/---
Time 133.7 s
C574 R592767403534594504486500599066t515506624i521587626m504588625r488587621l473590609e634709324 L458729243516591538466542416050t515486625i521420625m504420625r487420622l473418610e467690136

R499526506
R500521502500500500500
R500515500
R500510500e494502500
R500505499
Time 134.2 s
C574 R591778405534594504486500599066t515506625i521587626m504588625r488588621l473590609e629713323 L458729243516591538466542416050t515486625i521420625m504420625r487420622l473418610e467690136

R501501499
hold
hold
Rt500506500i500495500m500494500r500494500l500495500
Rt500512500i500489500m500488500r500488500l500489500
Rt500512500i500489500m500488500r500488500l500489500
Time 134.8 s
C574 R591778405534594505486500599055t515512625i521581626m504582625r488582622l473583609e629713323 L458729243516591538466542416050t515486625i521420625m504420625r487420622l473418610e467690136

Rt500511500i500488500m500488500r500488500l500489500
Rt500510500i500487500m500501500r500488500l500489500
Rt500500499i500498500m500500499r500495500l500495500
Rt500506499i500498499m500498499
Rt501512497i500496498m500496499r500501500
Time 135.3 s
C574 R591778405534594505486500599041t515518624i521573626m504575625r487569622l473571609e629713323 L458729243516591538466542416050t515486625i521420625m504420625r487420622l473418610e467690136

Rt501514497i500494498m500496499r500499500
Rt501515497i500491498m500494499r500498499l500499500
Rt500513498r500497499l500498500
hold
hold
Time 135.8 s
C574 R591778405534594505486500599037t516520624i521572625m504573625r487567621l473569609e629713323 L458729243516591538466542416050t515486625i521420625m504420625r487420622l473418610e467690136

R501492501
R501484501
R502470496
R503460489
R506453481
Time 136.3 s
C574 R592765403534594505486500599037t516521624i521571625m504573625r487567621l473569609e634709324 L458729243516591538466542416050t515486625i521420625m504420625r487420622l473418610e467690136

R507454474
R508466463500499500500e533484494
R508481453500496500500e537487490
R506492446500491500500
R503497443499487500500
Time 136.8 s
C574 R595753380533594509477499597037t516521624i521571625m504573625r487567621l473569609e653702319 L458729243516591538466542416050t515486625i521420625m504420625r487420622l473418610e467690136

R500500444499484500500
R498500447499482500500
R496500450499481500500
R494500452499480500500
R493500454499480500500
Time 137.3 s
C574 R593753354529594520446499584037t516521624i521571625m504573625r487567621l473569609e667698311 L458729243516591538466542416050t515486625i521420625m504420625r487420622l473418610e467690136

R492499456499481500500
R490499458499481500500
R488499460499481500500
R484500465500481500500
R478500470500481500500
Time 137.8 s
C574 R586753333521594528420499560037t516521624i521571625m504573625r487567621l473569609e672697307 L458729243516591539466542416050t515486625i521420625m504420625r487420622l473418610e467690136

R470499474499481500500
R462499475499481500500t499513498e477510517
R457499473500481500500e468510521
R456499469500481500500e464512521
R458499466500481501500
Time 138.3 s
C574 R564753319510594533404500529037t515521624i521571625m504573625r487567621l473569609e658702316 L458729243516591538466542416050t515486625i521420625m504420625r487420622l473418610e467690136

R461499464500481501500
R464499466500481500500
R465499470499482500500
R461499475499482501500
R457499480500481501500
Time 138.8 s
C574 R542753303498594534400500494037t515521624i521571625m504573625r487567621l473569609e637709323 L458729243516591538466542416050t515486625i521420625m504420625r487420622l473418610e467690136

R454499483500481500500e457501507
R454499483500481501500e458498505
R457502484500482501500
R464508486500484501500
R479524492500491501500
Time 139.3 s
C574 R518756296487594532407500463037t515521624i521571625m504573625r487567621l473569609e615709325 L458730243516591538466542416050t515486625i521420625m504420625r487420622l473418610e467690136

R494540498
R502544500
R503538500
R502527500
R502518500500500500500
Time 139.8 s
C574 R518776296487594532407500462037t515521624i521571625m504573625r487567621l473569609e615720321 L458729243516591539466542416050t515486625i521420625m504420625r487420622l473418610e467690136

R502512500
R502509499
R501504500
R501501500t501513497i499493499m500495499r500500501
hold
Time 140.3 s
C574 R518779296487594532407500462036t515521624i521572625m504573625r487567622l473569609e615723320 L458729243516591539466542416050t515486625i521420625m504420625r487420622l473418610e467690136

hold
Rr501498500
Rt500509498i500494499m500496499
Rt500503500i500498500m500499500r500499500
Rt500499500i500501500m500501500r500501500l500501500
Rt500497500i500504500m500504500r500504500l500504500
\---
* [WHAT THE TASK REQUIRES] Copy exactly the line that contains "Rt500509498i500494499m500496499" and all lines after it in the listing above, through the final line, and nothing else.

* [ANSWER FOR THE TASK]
Rt500509498i500494499m500496499
Rt500503500i500498500m500499500r500499500
Rt500499500i500501500m500501500r500501500l500501500
Rt500497500i500504500m500504500r500504500l500504500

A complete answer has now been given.